The current EMA guidance document came into effect in June 2006 and consequently was one of the earliest European product specific guidance for biosimilars. The passage of time plus the experience gained from the evaluation of biosimilars in the intervening years has prompted the revision to the current guidance document.

The current guidance addressed both:

  • Non-glycosylated rhG-CSF manufactured using E.coli (termed filgrastim) and
  • Glycosylated rhG-CSF manufactured CHO cells (termed lenograstim)
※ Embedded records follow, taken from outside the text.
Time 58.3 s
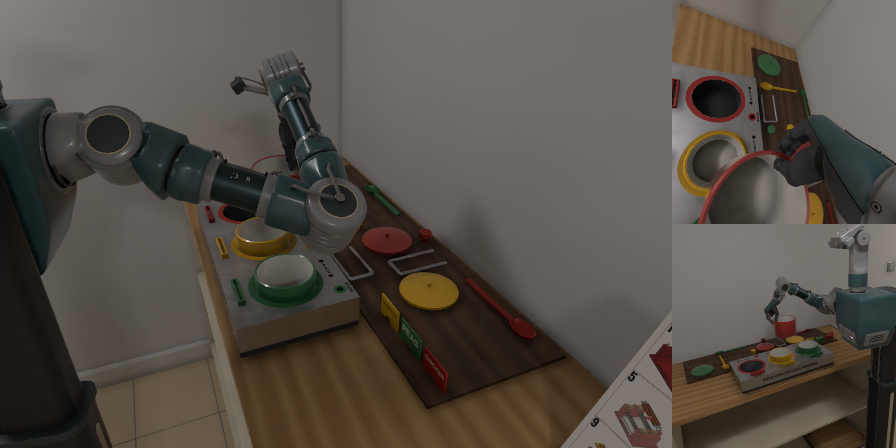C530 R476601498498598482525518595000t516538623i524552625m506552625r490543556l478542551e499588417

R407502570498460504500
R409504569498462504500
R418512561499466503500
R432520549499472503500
The potential changes are three-fold:

  • Whilst the pegylated versions of rhG-CSF are not covered in the current guidance document – their inclusion in the revised guidance is under consideration.
  • Move to a risk-based assessment of non-clinical data with a preference for relying on in vitro studies to demonstrate comparability with the reference product. It is considered that in vitro studies are both more specific and sensitive to detecting any differences between the biosimilar and the reference product
  • Move towards waiving confirmatory clinical trials for rhG-CSF biosimilars. Potentially this requirements could be waived on the basis that the structure, physiochemical characteristics and biological activity of rhG-CSF are measurable with current analytical techniques. Additionally, there are pharmacodynamics parameters of clinical relevance for rhG-CSF. Collectively these factors could lead to the eventual waiving of confirmatory clinical trials for rhG-CSF biosimilars.

This concept paper is open for comment until 31 October 2015 – so it will be interesting to see both the response and the eventual revision to the current guidance.